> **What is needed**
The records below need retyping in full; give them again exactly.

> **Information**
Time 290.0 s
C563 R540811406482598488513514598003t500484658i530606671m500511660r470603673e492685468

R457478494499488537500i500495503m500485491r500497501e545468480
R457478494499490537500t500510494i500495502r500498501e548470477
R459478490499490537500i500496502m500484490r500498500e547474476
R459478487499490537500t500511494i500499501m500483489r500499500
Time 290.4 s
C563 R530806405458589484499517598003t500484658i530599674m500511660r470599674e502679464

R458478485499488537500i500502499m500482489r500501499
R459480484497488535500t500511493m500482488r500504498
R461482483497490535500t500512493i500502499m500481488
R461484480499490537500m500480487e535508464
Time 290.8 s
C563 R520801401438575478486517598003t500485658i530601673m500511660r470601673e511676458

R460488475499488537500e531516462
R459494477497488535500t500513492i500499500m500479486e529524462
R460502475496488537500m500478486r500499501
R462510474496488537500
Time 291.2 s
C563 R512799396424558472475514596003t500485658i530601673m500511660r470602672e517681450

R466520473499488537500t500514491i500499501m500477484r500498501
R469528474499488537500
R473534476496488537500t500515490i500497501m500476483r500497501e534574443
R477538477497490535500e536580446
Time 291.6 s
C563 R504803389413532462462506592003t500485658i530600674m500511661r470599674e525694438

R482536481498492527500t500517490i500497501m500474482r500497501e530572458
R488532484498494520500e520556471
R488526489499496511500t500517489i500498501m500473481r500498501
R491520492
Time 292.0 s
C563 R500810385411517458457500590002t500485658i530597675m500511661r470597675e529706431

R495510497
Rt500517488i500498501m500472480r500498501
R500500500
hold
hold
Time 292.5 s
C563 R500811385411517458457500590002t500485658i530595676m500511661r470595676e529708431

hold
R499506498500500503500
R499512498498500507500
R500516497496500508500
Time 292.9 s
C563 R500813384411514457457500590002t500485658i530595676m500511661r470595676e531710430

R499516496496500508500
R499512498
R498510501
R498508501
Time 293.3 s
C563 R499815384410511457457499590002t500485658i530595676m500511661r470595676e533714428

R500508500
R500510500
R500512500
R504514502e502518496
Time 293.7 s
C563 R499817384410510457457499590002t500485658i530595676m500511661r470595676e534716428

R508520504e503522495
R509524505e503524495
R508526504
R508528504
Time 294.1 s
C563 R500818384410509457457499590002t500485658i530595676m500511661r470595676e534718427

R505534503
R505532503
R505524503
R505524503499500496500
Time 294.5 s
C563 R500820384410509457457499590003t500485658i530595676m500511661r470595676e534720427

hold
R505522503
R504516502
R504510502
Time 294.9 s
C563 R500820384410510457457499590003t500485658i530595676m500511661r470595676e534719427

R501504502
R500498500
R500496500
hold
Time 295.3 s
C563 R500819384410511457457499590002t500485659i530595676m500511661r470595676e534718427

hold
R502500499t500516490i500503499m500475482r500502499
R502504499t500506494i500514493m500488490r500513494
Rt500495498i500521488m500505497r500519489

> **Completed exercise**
Time 290.0 s
C563 R540811406482598488513514598003t500484658i530606671m500511660r470603673e492685468

R457478494499488537500i500495503m500485491r500497501e545468480
R457478494499490537500t500510494i500495502r500498501e548470477
R459478490499490537500i500496502m500484490r500498500e547474476
R459478487499490537500t500511494i500499501m500483489r500499500
Time 290.4 s
C563 R530806405458589484499517598003t500484658i530599674m500511660r470599674e502679464

R458478485499488537500i500502499m500482489r500501499
R459480484497488535500t500511493m500482488r500504498
R461482483497490535500t500512493i500502499m500481488
R461484480499490537500m500480487e535508464
Time 290.8 s
C563 R520801401438575478486517598003t500485658i530601673m500511660r470601673e511676458

R460488475499488537500e531516462
R459494477497488535500t500513492i500499500m500479486e529524462
R460502475496488537500m500478486r500499501
R462510474496488537500
Time 291.2 s
C563 R512799396424558472475514596003t500485658i530601673m500511660r470602672e517681450

R466520473499488537500t500514491i500499501m500477484r500498501
R469528474499488537500
R473534476496488537500t500515490i500497501m500476483r500497501e534574443
R477538477497490535500e536580446
Time 291.6 s
C563 R504803389413532462462506592003t500485658i530600674m500511661r470599674e525694438

R482536481498492527500t500517490i500497501m500474482r500497501e530572458
R488532484498494520500e520556471
R488526489499496511500t500517489i500498501m500473481r500498501
R491520492
Time 292.0 s
C563 R500810385411517458457500590002t500485658i530597675m500511661r470597675e529706431

R495510497
Rt500517488i500498501m500472480r500498501
R500500500
hold
hold
Time 292.5 s
C563 R500811385411517458457500590002t500485658i530595676m500511661r470595676e529708431

hold
R499506498500500503500
R499512498498500507500
R500516497496500508500
Time 292.9 s
C563 R500813384411514457457500590002t500485658i530595676m500511661r470595676e531710430

R499516496496500508500
R499512498
R498510501
R498508501
Time 293.3 s
C563 R499815384410511457457499590002t500485658i530595676m500511661r470595676e533714428

R500508500
R500510500
R500512500
R504514502e502518496
Time 293.7 s
C563 R499817384410510457457499590002t500485658i530595676m500511661r470595676e534716428

R508520504e503522495
R509524505e503524495
R508526504
R508528504
Time 294.1 s
C563 R500818384410509457457499590002t500485658i530595676m500511661r470595676e534718427

R505534503
R505532503
R505524503
R505524503499500496500
Time 294.5 s
C563 R500820384410509457457499590003t500485658i530595676m500511661r470595676e534720427

hold
R505522503
R504516502
R504510502
Time 294.9 s
C563 R500820384410510457457499590003t500485658i530595676m500511661r470595676e534719427

R501504502
R500498500
R500496500
hold
Time 295.3 s
C563 R500819384410511457457499590002t500485659i530595676m500511661r470595676e534718427

hold
R502500499t500516490i500503499m500475482r500502499
R502504499t500506494i500514493m500488490r500513494
Rt500495498i500521488m500505497r500519489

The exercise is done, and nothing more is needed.